Meperidine and alfentanil do not reduce the gain or maximum intensity of shivering.

Background Thermoregulatory shivering can be characterized by its threshold (triggering core temperature), gain (incremental intensity increase with further core temperature deviation), and maximum intensity. Meperidine (a combined micro‐ and kappa‐agonist) treats shivering better than equianalgesic doses of pure micro‐opioid agonists. Meperidines special antishivering action is mediated, at least in part, by a disproportionate decrease in the shivering threshold. That is, meperidine decreases the shivering threshold twice as much as the vasoconstriction threshold, whereas alfentanil (a pure micro‐agonist) decreases the vasoconstriction and shivering thresholds comparably.

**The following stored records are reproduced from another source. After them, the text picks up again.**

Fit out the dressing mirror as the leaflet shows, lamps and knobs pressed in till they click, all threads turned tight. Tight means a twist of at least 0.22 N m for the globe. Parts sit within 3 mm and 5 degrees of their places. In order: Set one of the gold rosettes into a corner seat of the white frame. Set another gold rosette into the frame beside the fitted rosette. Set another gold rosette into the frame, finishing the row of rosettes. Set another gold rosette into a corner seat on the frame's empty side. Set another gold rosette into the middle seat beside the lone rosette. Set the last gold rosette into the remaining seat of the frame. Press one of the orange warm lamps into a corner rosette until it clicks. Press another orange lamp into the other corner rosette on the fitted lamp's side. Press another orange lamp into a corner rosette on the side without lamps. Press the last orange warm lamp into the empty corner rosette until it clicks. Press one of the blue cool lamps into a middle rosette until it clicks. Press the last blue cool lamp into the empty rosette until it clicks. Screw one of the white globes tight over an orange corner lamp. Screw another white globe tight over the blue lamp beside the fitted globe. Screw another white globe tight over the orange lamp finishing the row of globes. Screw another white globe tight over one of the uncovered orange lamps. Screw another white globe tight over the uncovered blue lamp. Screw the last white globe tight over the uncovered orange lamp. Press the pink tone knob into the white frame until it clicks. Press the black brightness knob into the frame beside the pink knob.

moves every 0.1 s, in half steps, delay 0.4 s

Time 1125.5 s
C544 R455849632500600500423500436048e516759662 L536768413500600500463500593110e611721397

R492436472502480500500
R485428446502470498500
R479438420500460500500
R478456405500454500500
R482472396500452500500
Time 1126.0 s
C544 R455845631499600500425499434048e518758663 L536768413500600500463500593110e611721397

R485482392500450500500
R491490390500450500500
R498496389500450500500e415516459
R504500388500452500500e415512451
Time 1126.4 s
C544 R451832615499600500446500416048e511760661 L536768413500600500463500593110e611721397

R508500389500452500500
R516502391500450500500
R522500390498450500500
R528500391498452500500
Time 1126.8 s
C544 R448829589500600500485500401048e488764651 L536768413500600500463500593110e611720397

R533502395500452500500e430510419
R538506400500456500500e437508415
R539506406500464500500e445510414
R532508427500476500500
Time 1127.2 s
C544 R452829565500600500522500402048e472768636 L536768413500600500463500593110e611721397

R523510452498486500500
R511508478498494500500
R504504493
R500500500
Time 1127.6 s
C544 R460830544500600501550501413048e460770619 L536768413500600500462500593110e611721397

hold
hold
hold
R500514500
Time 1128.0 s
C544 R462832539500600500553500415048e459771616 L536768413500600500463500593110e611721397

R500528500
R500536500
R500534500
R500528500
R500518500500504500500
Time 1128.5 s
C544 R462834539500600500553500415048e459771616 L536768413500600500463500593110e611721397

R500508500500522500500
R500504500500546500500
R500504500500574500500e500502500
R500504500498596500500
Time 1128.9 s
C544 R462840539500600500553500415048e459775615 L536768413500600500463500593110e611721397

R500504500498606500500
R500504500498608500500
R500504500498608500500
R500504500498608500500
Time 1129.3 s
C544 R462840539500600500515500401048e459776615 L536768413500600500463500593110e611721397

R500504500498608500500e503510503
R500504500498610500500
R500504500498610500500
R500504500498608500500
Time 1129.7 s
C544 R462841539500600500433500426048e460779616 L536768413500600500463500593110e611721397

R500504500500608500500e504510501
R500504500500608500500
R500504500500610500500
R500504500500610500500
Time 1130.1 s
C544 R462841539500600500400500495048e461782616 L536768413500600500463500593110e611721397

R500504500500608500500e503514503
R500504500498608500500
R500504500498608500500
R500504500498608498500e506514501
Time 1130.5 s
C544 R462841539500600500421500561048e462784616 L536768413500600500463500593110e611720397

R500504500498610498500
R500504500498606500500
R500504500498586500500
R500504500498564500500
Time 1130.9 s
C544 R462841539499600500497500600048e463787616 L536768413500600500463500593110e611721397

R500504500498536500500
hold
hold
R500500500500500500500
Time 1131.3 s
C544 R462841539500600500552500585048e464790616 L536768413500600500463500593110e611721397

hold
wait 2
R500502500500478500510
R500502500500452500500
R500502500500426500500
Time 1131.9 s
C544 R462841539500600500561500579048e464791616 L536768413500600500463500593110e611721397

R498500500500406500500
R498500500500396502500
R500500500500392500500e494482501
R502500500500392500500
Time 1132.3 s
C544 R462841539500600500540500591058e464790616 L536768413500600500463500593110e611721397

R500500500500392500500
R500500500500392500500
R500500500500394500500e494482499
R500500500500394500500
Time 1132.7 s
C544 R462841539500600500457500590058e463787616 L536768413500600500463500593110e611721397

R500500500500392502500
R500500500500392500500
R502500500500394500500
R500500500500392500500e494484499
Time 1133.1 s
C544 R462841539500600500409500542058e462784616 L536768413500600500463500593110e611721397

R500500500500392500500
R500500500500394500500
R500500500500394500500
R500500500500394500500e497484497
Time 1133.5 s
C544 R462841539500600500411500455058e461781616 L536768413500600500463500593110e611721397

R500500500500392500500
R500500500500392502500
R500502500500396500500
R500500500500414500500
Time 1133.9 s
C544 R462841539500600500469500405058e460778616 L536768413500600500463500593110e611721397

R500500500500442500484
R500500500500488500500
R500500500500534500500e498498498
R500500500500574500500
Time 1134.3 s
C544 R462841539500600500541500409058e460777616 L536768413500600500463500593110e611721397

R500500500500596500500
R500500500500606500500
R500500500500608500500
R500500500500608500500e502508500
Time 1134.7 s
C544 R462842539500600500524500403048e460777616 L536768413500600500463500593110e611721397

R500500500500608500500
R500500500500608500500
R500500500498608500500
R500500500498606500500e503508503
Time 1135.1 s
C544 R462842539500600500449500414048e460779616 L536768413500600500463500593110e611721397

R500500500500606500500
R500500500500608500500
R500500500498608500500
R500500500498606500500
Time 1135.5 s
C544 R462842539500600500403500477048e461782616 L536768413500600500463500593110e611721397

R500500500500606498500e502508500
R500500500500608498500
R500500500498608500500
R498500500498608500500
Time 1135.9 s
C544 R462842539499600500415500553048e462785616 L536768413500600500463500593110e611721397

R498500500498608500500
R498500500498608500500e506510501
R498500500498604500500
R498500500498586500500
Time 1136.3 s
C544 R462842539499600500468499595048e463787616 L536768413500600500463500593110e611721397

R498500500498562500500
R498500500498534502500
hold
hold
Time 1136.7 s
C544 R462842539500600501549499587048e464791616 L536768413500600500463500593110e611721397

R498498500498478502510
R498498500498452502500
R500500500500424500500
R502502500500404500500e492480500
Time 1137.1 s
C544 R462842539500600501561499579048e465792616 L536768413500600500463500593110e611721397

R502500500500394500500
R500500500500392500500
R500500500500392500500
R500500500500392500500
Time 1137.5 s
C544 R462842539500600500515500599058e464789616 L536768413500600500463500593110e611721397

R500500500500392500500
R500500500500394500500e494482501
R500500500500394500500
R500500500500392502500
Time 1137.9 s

However, reductions in the gain or maximum shivering intensity might also contribute to the clinical efficacy of meperidine. Accordingly, we tested the hypothesis that meperidine reduces the gain and maximum intensity of shivering much more than alfentanil does. Methods Ten volunteers were each studied on three separate days: (1) control (no drug); (2) a target total plasma meperidine concentration of 1.2 micro gram/ml; and (3) a target plasma alfentanil concentration of 0.2 micro gram/ml. Skin temperatures were maintained near 31 [degree sign] Celsius, and core temperatures were decreased by central‐venous infusion of cold lactated Ringers solution until maximum shivering intensity was observed. Shivering was evaluated using oxygen consumption and electromyography. A sustained increase in oxygen consumption identified the shivering threshold. The gain of shivering was calculated as the slope of the oxygen consumption versus core temperature regression, and as the slope of electromyographic intensity versus core temperature regression. Results Meperidine and alfentanil administration significantly decreased the shivering thresholds. However, neither meperidine nor alfentanil reduced the gain of shivering, as determined by either oxygen consumption or electromyography. Opioid administration also failed to significantly decrease the maximum intensity of shivering. Conclusions The authors could not confirm the hypothesis that meperidine reduces the gain or maximum intensity of shivering more than alfentanil does. These results suggest that meperidines special antishivering effect is primarily mediated by a disproportionate reduction in the shivering threshold.